La Certeza del Adiós: Una Reflexión sobre el Amor y la Pérdida


"Lo más claro que tengo en la vida 

es que yo te lloraré a ti 

o tú me llorarás a mí." 

Geraldo Ortiz


Por Ricardo Abud

Existe una verdad brutal en estas palabras que corta como cristal: en toda relación profunda, en todo amor verdadero, hay una despedida inscrita desde el primer encuentro.

Geraldo, con la sabiduría cruda de quien ha vivido lo suficiente, me regaló esta frase allá, en su querida Tiquicia, no como una amenaza, sino una declaración de ese amor que se disfraza de melancolía.

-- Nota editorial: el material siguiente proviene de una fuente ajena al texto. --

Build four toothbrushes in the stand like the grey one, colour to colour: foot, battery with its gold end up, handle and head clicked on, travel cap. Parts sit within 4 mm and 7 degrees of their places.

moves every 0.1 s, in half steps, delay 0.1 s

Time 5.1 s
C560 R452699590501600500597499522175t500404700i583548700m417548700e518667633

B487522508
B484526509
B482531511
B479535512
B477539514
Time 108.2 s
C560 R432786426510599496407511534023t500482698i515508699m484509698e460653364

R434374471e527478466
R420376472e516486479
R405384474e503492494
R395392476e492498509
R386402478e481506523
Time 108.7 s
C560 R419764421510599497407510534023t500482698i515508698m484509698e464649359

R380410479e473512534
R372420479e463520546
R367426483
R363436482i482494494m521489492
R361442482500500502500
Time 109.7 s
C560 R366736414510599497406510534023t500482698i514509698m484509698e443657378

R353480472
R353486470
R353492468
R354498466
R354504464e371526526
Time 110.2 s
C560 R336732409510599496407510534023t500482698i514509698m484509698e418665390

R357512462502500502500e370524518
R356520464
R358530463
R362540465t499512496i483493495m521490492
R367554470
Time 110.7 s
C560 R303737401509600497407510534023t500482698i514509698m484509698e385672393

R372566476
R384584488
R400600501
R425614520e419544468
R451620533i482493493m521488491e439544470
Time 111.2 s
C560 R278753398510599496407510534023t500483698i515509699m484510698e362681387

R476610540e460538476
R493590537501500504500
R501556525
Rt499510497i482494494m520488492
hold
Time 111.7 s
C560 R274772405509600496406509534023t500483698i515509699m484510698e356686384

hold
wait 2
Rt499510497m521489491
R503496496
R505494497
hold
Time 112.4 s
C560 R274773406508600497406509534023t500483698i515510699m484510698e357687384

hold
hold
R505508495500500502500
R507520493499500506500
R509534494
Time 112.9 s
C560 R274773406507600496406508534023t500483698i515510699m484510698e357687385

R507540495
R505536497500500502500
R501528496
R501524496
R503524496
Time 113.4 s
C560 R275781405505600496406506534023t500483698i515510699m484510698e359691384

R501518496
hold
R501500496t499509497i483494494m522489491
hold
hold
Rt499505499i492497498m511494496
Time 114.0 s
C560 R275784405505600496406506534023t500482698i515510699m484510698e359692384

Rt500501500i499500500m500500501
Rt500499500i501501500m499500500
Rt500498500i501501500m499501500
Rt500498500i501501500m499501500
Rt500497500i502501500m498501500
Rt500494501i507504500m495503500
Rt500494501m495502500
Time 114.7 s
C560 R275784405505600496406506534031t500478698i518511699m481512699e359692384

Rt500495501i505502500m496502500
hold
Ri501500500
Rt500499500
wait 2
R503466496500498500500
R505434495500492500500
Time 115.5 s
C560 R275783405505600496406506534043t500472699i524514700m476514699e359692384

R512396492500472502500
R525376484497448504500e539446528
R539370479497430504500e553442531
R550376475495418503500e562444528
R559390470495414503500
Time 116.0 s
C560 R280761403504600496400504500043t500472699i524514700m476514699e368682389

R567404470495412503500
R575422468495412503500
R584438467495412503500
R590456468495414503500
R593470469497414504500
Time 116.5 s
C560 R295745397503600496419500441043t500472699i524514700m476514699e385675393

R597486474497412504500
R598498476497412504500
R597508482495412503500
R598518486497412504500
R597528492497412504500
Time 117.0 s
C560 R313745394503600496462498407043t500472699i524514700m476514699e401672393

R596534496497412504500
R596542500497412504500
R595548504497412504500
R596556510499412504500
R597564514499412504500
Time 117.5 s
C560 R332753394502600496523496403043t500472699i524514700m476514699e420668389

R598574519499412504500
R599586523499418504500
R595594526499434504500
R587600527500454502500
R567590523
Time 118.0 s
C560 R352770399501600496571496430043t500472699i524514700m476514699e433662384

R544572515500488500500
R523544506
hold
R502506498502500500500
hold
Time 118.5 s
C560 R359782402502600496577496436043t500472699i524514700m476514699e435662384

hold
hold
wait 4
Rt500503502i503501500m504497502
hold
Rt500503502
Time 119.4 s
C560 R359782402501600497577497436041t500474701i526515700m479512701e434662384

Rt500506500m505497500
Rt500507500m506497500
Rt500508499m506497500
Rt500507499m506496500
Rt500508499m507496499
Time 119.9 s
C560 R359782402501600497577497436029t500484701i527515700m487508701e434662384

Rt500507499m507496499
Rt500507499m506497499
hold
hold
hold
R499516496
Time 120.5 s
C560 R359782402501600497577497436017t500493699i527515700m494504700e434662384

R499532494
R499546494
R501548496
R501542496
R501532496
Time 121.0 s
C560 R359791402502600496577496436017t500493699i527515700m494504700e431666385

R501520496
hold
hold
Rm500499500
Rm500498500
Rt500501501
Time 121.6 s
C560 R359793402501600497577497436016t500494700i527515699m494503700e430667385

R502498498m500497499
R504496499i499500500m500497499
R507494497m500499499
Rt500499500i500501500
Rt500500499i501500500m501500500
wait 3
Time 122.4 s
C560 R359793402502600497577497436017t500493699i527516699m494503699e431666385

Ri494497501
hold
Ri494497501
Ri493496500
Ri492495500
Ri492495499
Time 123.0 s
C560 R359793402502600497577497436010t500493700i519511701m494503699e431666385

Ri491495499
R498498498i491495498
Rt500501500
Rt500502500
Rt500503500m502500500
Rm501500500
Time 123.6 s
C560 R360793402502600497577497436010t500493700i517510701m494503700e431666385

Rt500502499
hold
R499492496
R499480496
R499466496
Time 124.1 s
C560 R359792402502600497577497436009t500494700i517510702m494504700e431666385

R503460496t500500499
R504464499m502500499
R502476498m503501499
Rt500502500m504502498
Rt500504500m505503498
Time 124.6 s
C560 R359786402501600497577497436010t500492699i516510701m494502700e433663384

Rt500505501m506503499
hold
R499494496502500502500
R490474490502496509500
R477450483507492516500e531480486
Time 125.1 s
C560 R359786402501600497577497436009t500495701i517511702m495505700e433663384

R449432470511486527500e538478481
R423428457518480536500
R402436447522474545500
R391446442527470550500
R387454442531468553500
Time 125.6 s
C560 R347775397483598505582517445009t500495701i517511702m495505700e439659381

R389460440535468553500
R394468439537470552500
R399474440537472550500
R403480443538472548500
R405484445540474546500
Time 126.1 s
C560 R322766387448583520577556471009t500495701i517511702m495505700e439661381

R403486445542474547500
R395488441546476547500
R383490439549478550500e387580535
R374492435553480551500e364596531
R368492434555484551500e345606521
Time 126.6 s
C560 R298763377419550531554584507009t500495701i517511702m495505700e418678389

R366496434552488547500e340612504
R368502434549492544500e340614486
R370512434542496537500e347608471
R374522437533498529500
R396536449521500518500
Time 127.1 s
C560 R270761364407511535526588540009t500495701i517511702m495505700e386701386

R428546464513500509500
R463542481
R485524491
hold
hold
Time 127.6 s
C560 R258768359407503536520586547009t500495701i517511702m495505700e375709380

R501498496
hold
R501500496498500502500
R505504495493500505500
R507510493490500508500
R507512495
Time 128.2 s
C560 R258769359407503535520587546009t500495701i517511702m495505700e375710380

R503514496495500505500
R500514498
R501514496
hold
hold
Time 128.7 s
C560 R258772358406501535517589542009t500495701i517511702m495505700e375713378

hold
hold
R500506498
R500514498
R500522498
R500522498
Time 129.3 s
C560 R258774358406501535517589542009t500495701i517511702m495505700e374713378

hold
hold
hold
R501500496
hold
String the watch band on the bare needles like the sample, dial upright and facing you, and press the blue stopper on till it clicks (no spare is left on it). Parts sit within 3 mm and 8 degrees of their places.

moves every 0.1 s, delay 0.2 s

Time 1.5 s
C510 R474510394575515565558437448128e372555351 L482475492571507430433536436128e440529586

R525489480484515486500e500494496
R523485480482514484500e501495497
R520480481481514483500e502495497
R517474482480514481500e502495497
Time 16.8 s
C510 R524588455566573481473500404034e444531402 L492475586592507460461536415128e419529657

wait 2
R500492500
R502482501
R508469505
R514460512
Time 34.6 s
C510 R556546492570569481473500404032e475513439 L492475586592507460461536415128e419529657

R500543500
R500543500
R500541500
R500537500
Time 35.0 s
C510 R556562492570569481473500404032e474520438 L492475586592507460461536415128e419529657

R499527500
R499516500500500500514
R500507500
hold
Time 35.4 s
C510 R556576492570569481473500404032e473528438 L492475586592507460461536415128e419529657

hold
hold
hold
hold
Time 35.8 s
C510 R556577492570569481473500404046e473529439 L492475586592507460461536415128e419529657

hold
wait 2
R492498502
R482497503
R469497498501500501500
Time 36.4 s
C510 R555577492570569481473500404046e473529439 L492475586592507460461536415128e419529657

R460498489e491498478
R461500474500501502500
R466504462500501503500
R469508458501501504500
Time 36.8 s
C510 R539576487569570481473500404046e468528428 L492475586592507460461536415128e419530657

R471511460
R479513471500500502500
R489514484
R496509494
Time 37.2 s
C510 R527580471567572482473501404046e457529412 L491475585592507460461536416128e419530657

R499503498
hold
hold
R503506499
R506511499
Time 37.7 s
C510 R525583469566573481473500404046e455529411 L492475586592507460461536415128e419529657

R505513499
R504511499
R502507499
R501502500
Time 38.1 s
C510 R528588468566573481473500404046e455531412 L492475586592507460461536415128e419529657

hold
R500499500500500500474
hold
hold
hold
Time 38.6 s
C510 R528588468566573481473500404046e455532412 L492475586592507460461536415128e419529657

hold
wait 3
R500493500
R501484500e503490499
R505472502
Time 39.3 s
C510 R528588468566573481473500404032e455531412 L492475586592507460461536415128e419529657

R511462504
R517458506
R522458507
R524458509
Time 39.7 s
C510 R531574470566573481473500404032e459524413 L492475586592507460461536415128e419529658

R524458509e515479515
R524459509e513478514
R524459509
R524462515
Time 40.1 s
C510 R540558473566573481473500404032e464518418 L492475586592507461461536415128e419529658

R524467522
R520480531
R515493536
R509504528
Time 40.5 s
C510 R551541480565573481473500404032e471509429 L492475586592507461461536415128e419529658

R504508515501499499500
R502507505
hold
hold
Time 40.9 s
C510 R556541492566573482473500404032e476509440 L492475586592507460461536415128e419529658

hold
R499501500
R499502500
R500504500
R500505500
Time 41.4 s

Prometemos eternidad cuando juramos amor, pero la única eternidad real es la certeza de que alguien se irá primero. Esta no es una reflexión pesimista, sino la más honesta de las declaraciones. "Te amo tanto que ya sé que tu partida será mi dolor más profundo, o mi partida será el tuyo". En estas palabras resuena la experiencia de generaciones que han amado sabiendo que amar es, inevitablemente, prepararse para la pérdida. No hay amor sin vulnerabilidad, no hay entrega sin riesgo. Geraldo nos recuerda que amar profundamente es aceptar que el dolor forma parte del contrato.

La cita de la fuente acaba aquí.